Ao vetar a proposta, o presidente Lula desconsidera, na prática, a urgência de dar visibilidade a uma parcela significativa da população brasileira: pessoas que, por terem deficiências ocultas, sofrem em silêncio, sem amparo institucional adequado ou reconhecimento social pleno. Vejo nesse gesto mais um recuo civilizatório, um retrocesso na luta pela inclusão, pela justiça social e pelo direito básico de existir sem ser julgado pela aparência.
Por isso, faço um apelo direto aos parlamentares: é preciso derrubar esse veto e avançar nas políticas públicas de inclusão. Não se trata de oposição cega ao governo, mas de compromisso coerente com a Constituição, com os direitos humanos e com as pessoas que dependem do SUS para existir com dignidade.
A todos os deputados federais e senadores, deixo meu chamado: reavaliem com urgência a decisão de manter o veto ao PL 2621/2023. A população com deficiências ocultas espera e merece ser reconhecida não como objeto de benevolência, mas como sujeito de direitos, como cidadãs e cidadãos plenos.
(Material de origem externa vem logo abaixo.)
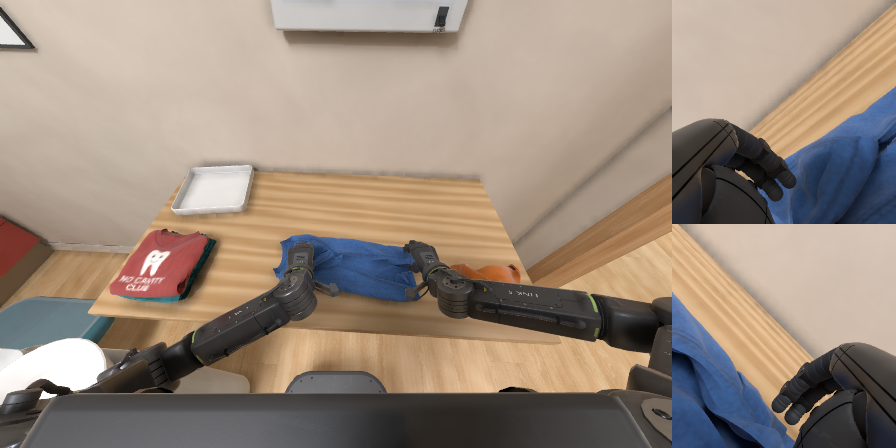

A derrubada do veto seria um gesto concreto de compromisso com a dignidade da pessoa humana e com a construção de um Brasil mais inclusivo e mais justo. Que o SUS, símbolo maior da saúde pública e da universalidade, assuma de vez seu papel na promoção da diversidade, da equidade e do cuidado integral.
A hora é agora. Não deixemos que um símbolo simples, mas poderoso, permaneça fora do alcance de quem mais precisa.
Dra. Débora Pacheco Quidá é Advogada e Médica - Deficiente oculta, portadora de esclerose sistêmica.